在程序离开中断上文调用irq_exit时，会判断 if (!in_interrupt() && local_softirq_pending()),检查是否不在中断上下文中并且有软中断请求。

#define in_interrupt()	  (irq_count())
#define irq_count()	  (nmi_count() | hardirq_count() | softirq_count())

#define local_softirq_pending()	(__this_cpu_read(local_softirq_pending_ref))
#define local_softirq_pending_ref irq_stat.__softirq_pending

软中断执行的入口invoke_softirq()中，根据中断是否线程化进行了分类，选择__do_softirq()或者wakeup_softirqd()执行软中断回调函数。

中断线程化：Linux 中断的优先级比进程高，一旦中断过来普通进程实时进程通通都要给中断处理程序让路，如果中断上文处理任务较多就会对实时进程造成很大的影响，并且这种影响存在较大的不确定性因此难以准确评估。

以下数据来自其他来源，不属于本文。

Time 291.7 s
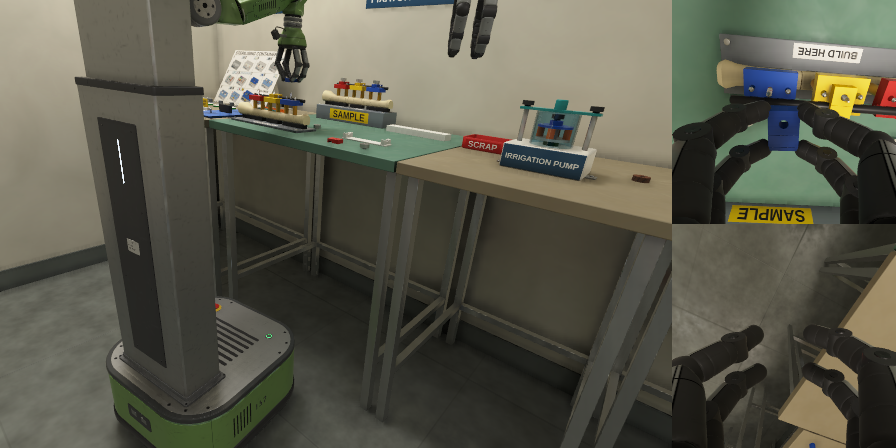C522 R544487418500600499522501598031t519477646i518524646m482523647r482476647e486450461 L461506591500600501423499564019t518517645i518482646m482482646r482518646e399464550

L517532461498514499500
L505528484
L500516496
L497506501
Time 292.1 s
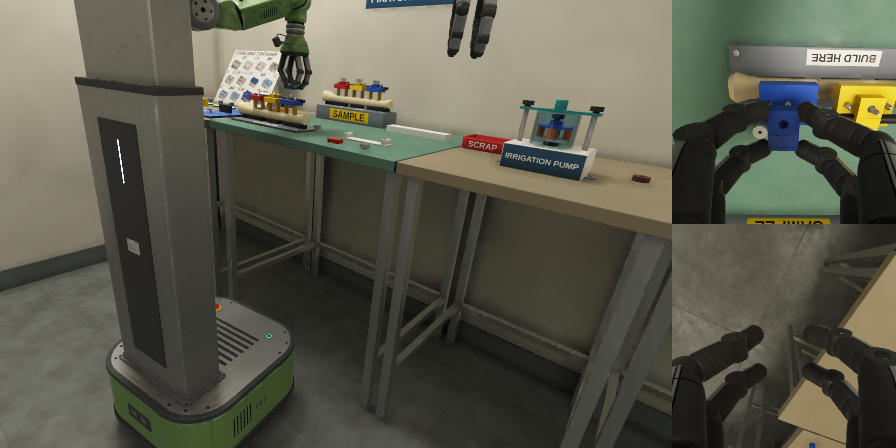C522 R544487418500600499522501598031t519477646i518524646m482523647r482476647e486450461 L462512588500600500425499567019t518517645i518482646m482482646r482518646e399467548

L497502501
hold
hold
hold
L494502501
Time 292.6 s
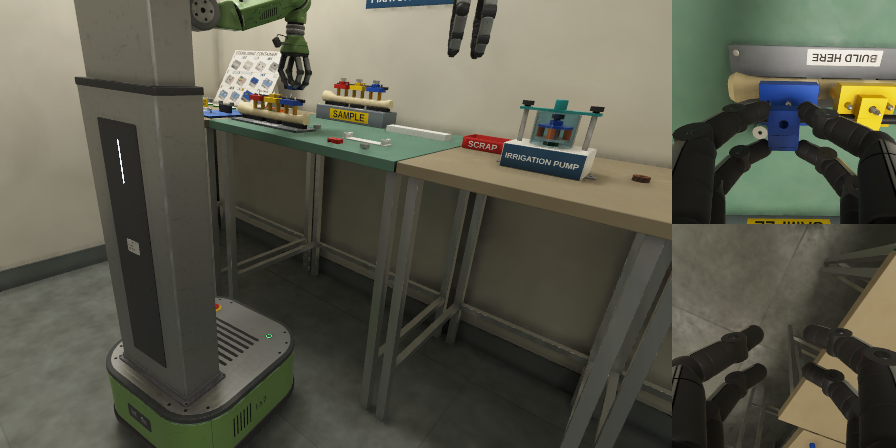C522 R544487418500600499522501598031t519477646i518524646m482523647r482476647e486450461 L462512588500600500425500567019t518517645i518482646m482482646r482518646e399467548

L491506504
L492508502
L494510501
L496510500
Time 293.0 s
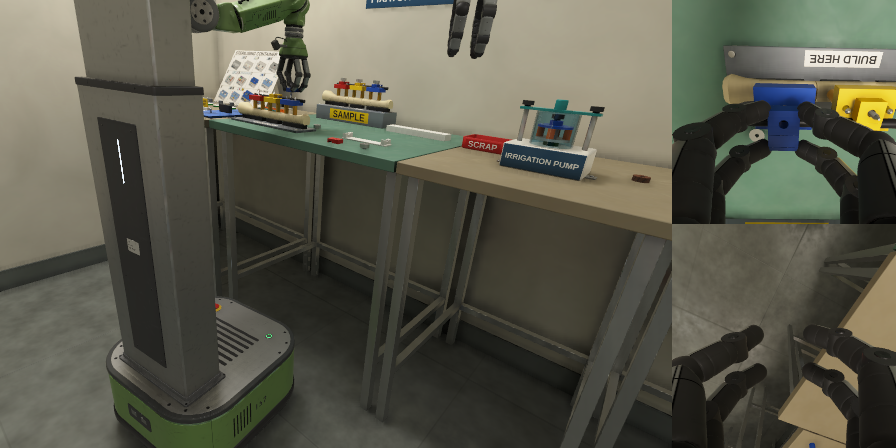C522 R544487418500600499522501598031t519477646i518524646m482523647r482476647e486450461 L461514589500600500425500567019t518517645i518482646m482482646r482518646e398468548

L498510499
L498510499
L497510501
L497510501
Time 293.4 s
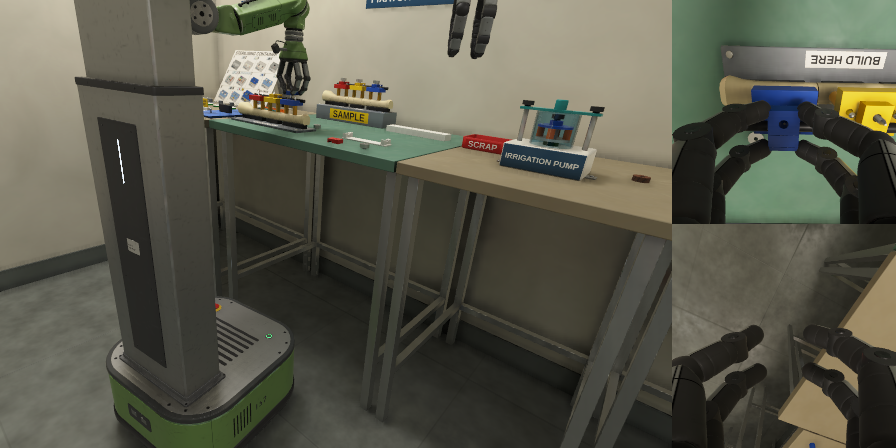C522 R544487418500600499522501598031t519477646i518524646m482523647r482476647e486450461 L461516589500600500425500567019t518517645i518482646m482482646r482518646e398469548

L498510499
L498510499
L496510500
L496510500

为了解决这些实时性相关问题，Linux RT_PREEMPT 补丁引入了中断线程化的机制。
在新的机制中，中断虽然还会打断实时进程，但中断处理程序所执行的操作仅仅是唤醒中断线程，原本的中断服务程序主体放到一个内核线程中延迟执行，这样中断执行的速度就很快也很确定，实时进程被打断后可以迅速再次运行，而中断服务程序会在实时进程挂起之后被系统调度执行。

• 唤醒中断线程
• 原线程会之后被调度（引入优先级）

void
handle_irq(int irq)
{	
	/* 
	 * We ack quickly, we don't want the irq controller
	 * thinking we're snobs just because some other CPU has
	 * disabled global interrupts (we have already done the
	 * INT_ACK cycles, it's too late to try to pretend to the
	 * controller that we aren't taking the interrupt).
	 *
	 * 0 return value means that this irq is already being
	 * handled by some other CPU. (or is disabled)
	 */
	static unsigned int illegal_count=0;
	struct irq_desc *desc = irq_to_desc(irq);
	
	if (!desc || ((unsigned) irq > ACTUAL_NR_IRQS &&
	    illegal_count < MAX_ILLEGAL_IRQS)) {
		irq_err_count++;
		illegal_count++;
		printk(KERN_CRIT "device_interrupt: invalid interrupt %d\n",
		       irq);
		return;
	}

	irq_enter();
	generic_handle_irq_desc(desc);
	irq_exit();
}

void irq_exit(void)
{
	__irq_exit_rcu();
	rcu_irq_exit();
	 /* must be last! */
	lockdep_hardirq_exit();
}

static inline void __irq_exit_rcu(void)
{
#ifndef __ARCH_IRQ_EXIT_IRQS_DISABLED
	local_irq_disable();
#else
	lockdep_assert_irqs_disabled();
#endif
	account_hardirq_exit(current);
	preempt_count_sub(HARDIRQ_OFFSET);
	if (!in_interrupt() && local_softirq_pending())
		invoke_softirq();

	tick_irq_exit();
}

static inline void invoke_softirq(void)
{
	if (ksoftirqd_running(local_softirq_pending()))
		return;

	if (!force_irqthreads) {
#ifdef CONFIG_HAVE_IRQ_EXIT_ON_IRQ_STACK
		/*
		 * We can safely execute softirq on the current stack if
		 * it is the irq stack, because it should be near empty
		 * at this stage.
		 */
		__do_softirq();
#else
		/*
		 * Otherwise, irq_exit() is called on the task stack that can
		 * be potentially deep already. So call softirq in its own stack
		 * to prevent from any overrun.
		 */
		do_softirq_own_stack();
#endif
	} else {
		wakeup_softirqd();
	}
}

__do_softirq()中，while ((softirq_bit = ffs(pending))) 判断软中断状态位，在软中断处理过程中系统中断会被开启local_irq_enable()，能够继续响应其它中断，后续要判断是否有新的软中断加入，跳转到restart，之后调用wakeup_softirqd()唤醒内核线程处理。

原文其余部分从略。